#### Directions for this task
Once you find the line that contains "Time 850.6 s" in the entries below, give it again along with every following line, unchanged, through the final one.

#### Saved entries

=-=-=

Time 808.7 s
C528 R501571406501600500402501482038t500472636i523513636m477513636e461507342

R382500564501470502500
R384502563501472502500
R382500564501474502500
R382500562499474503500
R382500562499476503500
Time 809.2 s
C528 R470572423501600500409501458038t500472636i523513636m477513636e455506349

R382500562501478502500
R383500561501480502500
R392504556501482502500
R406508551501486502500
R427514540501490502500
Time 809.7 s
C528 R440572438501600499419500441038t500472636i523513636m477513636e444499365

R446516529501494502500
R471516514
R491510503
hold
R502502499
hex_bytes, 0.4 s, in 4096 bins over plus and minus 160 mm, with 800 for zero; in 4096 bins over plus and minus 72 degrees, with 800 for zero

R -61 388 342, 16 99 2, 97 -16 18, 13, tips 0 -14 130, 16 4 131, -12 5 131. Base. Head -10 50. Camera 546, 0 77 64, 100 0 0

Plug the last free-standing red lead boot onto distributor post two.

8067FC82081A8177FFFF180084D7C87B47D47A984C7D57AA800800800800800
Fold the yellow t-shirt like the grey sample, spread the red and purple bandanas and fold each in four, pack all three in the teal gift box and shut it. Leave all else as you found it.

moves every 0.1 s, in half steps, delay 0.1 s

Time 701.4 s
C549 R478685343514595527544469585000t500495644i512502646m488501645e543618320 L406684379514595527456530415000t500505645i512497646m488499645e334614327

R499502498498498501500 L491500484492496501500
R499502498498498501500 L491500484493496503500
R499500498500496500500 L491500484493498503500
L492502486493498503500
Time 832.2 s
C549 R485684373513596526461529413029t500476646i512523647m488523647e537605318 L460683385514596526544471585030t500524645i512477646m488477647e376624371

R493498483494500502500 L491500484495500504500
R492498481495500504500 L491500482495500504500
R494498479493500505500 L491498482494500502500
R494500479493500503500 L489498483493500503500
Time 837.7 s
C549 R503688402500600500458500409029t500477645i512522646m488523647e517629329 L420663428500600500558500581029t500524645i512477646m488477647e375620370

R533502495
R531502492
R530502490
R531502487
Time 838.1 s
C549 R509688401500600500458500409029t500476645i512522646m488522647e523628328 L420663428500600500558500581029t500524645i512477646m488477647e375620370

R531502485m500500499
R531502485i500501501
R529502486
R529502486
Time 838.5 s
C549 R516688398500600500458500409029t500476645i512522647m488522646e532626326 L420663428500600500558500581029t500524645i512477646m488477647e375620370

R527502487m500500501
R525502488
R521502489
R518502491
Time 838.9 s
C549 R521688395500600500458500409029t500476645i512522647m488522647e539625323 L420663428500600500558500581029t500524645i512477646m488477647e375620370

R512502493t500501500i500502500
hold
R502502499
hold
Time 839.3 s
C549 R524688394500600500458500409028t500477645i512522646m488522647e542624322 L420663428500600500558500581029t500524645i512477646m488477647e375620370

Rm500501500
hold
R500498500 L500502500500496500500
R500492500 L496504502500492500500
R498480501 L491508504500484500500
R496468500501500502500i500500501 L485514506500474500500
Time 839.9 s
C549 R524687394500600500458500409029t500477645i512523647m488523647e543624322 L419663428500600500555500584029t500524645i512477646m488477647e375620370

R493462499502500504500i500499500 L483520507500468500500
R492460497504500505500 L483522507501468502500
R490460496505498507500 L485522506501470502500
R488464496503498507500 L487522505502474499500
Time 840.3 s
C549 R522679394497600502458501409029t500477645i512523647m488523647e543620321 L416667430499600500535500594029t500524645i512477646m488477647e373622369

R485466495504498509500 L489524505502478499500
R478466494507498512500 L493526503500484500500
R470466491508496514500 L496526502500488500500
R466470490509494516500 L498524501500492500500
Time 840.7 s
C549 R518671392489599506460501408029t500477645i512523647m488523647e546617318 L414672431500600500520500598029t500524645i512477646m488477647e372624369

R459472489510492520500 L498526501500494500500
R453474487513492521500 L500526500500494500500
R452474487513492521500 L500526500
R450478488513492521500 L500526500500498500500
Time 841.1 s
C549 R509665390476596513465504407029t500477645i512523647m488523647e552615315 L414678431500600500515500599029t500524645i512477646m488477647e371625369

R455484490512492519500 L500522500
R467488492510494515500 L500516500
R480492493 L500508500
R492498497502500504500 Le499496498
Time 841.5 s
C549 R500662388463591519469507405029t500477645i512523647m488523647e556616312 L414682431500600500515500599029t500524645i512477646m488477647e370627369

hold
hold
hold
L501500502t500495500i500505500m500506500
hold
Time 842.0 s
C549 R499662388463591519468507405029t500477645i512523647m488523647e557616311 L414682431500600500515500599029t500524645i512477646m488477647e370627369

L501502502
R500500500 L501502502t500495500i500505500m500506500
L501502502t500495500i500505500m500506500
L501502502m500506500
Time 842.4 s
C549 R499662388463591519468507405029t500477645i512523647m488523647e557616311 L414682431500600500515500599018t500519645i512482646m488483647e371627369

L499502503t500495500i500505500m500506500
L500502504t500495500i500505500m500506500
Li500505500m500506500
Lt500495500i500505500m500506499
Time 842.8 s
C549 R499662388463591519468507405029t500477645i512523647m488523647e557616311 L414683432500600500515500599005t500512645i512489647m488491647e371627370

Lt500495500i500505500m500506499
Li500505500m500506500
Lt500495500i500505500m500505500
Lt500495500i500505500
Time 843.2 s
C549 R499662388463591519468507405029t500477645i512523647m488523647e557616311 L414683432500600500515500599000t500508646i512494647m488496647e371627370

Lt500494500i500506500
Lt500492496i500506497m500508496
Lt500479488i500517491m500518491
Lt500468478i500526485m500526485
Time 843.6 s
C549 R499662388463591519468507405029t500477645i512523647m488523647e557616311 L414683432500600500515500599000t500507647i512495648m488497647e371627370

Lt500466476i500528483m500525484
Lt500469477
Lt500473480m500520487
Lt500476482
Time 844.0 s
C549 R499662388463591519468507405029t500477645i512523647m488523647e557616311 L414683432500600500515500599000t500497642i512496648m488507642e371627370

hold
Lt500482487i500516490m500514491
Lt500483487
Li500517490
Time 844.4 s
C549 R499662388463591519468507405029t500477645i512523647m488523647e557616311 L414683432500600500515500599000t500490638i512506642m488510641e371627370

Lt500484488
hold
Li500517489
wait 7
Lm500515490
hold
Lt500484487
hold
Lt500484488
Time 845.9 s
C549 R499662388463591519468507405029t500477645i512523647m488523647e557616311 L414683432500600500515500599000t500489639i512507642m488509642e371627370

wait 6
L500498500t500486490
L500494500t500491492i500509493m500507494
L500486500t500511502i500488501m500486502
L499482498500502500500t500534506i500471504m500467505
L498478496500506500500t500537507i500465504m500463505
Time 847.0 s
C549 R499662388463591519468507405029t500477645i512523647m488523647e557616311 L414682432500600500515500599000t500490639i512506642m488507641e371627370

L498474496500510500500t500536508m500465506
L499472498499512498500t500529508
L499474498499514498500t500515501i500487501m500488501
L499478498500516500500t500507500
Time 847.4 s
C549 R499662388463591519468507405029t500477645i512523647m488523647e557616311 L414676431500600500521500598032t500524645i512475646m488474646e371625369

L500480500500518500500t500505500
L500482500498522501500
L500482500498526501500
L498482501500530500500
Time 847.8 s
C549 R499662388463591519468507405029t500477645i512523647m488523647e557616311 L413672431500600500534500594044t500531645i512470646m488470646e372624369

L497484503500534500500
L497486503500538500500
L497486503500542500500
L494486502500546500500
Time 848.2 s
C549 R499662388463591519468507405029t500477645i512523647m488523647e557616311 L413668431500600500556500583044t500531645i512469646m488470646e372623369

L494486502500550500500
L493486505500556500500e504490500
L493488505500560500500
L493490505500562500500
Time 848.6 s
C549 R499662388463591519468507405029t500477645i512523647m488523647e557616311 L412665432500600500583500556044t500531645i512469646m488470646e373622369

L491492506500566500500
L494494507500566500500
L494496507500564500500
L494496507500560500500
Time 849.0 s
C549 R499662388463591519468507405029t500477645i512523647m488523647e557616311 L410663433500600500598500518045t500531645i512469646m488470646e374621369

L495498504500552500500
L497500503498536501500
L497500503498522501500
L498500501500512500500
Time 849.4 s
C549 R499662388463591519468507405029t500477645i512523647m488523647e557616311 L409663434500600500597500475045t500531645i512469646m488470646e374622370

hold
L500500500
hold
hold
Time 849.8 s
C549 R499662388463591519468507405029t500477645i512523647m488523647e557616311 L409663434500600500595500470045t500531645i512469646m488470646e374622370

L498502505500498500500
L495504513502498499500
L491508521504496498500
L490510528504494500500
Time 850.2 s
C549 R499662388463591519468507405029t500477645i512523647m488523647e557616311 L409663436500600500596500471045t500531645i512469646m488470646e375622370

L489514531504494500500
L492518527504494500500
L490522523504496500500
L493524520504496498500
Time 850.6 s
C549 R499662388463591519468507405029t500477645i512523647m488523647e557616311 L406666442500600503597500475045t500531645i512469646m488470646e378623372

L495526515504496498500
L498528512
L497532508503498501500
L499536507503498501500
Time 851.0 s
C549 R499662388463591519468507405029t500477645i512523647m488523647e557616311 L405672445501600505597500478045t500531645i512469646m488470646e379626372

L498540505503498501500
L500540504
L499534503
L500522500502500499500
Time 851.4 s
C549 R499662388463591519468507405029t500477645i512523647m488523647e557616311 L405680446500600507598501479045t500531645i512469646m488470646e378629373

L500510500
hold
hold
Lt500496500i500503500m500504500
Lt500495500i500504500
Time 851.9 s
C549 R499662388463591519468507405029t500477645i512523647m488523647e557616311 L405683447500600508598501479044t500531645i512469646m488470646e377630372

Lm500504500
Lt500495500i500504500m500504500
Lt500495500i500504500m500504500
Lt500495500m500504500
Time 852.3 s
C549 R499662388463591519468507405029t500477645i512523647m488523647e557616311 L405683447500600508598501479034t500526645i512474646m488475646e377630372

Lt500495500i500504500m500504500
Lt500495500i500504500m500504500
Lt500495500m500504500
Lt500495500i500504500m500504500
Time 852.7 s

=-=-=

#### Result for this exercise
Time 850.6 s
C549 R499662388463591519468507405029t500477645i512523647m488523647e557616311 L406666442500600503597500475045t500531645i512469646m488470646e378623372

L495526515504496498500
L498528512
L497532508503498501500
L499536507503498501500
Time 851.0 s
C549 R499662388463591519468507405029t500477645i512523647m488523647e557616311 L405672445501600505597500478045t500531645i512469646m488470646e379626372

L498540505503498501500
L500540504
L499534503
L500522500502500499500
Time 851.4 s
C549 R499662388463591519468507405029t500477645i512523647m488523647e557616311 L405680446500600507598501479045t500531645i512469646m488470646e378629373

L500510500
hold
hold
Lt500496500i500503500m500504500
Lt500495500i500504500
Time 851.9 s
C549 R499662388463591519468507405029t500477645i512523647m488523647e557616311 L405683447500600508598501479044t500531645i512469646m488470646e377630372

Lm500504500
Lt500495500i500504500m500504500
Lt500495500i500504500m500504500
Lt500495500m500504500
Time 852.3 s
C549 R499662388463591519468507405029t500477645i512523647m488523647e557616311 L405683447500600508598501479034t500526645i512474646m488475646e377630372

Lt500495500i500504500m500504500
Lt500495500i500504500m500504500
Lt500495500m500504500
Lt500495500i500504500m500504500
Time 852.7 s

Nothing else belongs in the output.